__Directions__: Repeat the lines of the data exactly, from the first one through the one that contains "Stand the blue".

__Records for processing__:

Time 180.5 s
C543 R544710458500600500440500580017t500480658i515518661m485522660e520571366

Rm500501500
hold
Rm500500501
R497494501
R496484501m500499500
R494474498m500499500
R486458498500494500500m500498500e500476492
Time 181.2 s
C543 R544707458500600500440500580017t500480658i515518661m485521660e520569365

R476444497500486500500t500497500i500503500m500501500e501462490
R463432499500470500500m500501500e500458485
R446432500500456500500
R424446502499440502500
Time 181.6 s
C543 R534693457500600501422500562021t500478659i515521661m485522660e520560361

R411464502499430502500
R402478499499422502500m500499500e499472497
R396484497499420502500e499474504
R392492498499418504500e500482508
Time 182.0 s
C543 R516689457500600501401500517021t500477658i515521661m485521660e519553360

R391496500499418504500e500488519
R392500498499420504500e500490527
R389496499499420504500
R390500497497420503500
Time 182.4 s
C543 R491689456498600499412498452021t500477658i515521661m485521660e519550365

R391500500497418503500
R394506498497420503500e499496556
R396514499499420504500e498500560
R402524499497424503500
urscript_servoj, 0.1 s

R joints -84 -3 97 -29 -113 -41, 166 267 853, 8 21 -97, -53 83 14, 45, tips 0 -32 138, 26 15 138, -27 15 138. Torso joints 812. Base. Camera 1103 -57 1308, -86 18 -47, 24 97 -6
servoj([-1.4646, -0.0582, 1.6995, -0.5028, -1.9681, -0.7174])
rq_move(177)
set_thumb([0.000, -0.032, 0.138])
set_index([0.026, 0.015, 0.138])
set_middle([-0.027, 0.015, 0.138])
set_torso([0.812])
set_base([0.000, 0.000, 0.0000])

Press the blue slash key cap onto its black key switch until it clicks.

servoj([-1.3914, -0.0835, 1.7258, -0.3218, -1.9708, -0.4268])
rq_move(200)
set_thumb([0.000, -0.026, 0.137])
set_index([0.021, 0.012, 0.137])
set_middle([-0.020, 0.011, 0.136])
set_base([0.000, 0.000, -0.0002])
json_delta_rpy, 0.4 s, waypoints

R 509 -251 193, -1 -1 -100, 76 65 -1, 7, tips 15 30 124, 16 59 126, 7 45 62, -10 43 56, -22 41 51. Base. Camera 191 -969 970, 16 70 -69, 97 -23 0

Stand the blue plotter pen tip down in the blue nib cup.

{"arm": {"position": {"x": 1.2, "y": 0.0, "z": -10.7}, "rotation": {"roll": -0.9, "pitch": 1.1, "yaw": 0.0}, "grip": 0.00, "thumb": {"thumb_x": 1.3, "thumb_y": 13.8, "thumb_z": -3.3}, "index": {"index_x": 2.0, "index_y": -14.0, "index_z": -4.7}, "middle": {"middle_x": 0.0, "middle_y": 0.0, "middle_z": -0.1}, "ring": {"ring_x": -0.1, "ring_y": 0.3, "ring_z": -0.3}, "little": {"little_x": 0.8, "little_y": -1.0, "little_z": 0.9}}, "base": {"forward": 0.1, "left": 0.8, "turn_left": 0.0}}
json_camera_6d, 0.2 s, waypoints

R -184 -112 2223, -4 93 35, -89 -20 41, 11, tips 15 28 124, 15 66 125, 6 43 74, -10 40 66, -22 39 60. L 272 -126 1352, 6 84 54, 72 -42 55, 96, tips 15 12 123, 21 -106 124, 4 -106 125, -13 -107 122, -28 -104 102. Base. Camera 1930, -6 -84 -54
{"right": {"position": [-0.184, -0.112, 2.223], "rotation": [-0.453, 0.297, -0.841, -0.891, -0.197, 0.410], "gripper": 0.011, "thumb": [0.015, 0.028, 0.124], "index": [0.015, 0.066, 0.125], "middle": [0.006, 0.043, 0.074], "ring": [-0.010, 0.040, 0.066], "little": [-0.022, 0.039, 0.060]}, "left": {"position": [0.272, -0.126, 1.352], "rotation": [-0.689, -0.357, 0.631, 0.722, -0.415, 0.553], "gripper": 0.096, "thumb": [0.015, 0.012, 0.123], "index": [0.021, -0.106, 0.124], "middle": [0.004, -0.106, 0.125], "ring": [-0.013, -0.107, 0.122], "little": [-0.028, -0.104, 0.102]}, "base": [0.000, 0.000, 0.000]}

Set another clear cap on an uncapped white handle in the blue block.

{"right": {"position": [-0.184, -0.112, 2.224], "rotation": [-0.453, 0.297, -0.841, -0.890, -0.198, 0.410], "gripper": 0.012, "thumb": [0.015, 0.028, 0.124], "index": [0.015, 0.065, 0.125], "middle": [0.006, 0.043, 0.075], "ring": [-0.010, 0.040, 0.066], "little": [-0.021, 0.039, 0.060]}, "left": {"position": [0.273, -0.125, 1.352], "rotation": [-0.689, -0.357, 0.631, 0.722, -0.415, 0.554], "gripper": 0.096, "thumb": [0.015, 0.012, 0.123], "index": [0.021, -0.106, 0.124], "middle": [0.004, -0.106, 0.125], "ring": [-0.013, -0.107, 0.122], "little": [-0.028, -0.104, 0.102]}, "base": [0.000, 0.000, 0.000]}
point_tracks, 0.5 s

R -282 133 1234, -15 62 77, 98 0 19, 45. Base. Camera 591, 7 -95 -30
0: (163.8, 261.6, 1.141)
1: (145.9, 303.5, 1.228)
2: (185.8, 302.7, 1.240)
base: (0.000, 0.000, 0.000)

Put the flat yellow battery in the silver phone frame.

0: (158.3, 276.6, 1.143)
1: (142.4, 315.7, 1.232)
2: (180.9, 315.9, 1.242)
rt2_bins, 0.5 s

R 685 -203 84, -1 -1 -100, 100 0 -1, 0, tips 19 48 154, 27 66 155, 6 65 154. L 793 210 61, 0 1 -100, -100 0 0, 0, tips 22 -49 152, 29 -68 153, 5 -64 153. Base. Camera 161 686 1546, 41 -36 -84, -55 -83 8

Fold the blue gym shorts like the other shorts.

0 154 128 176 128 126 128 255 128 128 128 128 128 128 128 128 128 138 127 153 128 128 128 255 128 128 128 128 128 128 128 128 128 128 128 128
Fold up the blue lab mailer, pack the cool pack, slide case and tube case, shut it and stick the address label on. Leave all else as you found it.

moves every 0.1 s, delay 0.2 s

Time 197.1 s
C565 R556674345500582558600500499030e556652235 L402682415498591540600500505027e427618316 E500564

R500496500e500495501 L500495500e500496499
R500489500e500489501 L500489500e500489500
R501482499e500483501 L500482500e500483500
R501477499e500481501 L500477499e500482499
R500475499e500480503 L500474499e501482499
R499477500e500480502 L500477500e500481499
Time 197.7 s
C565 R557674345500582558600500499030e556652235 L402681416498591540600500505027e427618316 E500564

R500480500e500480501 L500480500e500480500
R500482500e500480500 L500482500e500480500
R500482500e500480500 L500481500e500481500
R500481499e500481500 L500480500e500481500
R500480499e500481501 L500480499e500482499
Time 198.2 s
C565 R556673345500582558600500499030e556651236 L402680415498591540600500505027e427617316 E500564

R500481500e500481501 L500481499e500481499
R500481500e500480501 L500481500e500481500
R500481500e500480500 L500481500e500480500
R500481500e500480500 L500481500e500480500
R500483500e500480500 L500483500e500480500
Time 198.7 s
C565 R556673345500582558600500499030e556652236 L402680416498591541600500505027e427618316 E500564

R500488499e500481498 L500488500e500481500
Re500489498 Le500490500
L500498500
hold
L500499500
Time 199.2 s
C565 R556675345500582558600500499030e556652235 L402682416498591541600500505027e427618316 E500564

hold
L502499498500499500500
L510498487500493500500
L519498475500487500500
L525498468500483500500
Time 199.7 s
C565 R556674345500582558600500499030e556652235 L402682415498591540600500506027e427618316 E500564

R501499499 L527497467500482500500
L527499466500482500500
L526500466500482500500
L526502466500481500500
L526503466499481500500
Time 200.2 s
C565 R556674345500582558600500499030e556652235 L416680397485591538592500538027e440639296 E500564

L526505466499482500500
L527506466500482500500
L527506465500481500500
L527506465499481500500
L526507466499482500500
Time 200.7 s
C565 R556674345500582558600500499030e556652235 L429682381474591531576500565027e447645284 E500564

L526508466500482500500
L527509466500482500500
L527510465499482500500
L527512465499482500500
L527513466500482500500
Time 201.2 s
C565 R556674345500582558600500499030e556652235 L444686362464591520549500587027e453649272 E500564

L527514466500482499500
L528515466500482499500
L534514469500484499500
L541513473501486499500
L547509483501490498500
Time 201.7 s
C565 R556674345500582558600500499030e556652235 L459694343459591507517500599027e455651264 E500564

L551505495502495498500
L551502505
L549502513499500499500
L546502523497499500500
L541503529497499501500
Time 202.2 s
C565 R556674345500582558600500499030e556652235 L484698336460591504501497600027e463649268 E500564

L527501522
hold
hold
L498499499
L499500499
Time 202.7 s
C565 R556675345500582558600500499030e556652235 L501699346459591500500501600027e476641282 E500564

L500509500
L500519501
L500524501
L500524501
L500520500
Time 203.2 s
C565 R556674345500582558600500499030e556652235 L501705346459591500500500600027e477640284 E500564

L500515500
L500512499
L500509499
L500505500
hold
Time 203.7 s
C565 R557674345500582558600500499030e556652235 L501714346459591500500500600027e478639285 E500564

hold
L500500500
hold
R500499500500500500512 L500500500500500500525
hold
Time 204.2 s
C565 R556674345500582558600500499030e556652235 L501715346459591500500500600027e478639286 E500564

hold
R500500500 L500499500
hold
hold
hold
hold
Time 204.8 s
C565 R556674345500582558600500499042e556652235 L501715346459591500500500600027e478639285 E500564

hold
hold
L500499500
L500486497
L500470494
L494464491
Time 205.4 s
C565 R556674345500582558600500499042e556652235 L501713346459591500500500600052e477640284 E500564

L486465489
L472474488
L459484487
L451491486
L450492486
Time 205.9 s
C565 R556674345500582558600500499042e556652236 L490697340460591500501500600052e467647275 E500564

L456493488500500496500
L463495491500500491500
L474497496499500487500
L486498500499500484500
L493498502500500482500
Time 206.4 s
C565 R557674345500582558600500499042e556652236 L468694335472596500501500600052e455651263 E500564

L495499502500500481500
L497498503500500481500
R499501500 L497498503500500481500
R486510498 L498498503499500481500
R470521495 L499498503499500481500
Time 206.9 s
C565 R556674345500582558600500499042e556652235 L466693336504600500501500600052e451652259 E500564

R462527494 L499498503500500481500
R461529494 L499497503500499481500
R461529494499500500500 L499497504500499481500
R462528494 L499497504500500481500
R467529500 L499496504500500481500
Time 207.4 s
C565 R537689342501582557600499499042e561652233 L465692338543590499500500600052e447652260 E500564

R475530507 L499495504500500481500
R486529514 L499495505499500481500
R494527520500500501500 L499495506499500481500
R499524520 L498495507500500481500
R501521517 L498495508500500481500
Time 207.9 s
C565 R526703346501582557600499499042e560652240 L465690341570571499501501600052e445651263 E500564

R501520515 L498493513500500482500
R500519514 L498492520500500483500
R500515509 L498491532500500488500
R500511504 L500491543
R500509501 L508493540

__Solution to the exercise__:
Time 180.5 s
C543 R544710458500600500440500580017t500480658i515518661m485522660e520571366

Rm500501500
hold
Rm500500501
R497494501
R496484501m500499500
R494474498m500499500
R486458498500494500500m500498500e500476492
Time 181.2 s
C543 R544707458500600500440500580017t500480658i515518661m485521660e520569365

R476444497500486500500t500497500i500503500m500501500e501462490
R463432499500470500500m500501500e500458485
R446432500500456500500
R424446502499440502500
Time 181.6 s
C543 R534693457500600501422500562021t500478659i515521661m485522660e520560361

R411464502499430502500
R402478499499422502500m500499500e499472497
R396484497499420502500e499474504
R392492498499418504500e500482508
Time 182.0 s
C543 R516689457500600501401500517021t500477658i515521661m485521660e519553360

R391496500499418504500e500488519
R392500498499420504500e500490527
R389496499499420504500
R390500497497420503500
Time 182.4 s
C543 R491689456498600499412498452021t500477658i515521661m485521660e519550365

R391500500497418503500
R394506498497420503500e499496556
R396514499499420504500e498500560
R402524499497424503500
urscript_servoj, 0.1 s

R joints -84 -3 97 -29 -113 -41, 166 267 853, 8 21 -97, -53 83 14, 45, tips 0 -32 138, 26 15 138, -27 15 138. Torso joints 812. Base. Camera 1103 -57 1308, -86 18 -47, 24 97 -6
servoj([-1.4646, -0.0582, 1.6995, -0.5028, -1.9681, -0.7174])
rq_move(177)
set_thumb([0.000, -0.032, 0.138])
set_index([0.026, 0.015, 0.138])
set_middle([-0.027, 0.015, 0.138])
set_torso([0.812])
set_base([0.000, 0.000, 0.0000])

Press the blue slash key cap onto its black key switch until it clicks.

servoj([-1.3914, -0.0835, 1.7258, -0.3218, -1.9708, -0.4268])
rq_move(200)
set_thumb([0.000, -0.026, 0.137])
set_index([0.021, 0.012, 0.137])
set_middle([-0.020, 0.011, 0.136])
set_base([0.000, 0.000, -0.0002])
json_delta_rpy, 0.4 s, waypoints

R 509 -251 193, -1 -1 -100, 76 65 -1, 7, tips 15 30 124, 16 59 126, 7 45 62, -10 43 56, -22 41 51. Base. Camera 191 -969 970, 16 70 -69, 97 -23 0

Stand the blue plotter pen tip down in the blue nib cup.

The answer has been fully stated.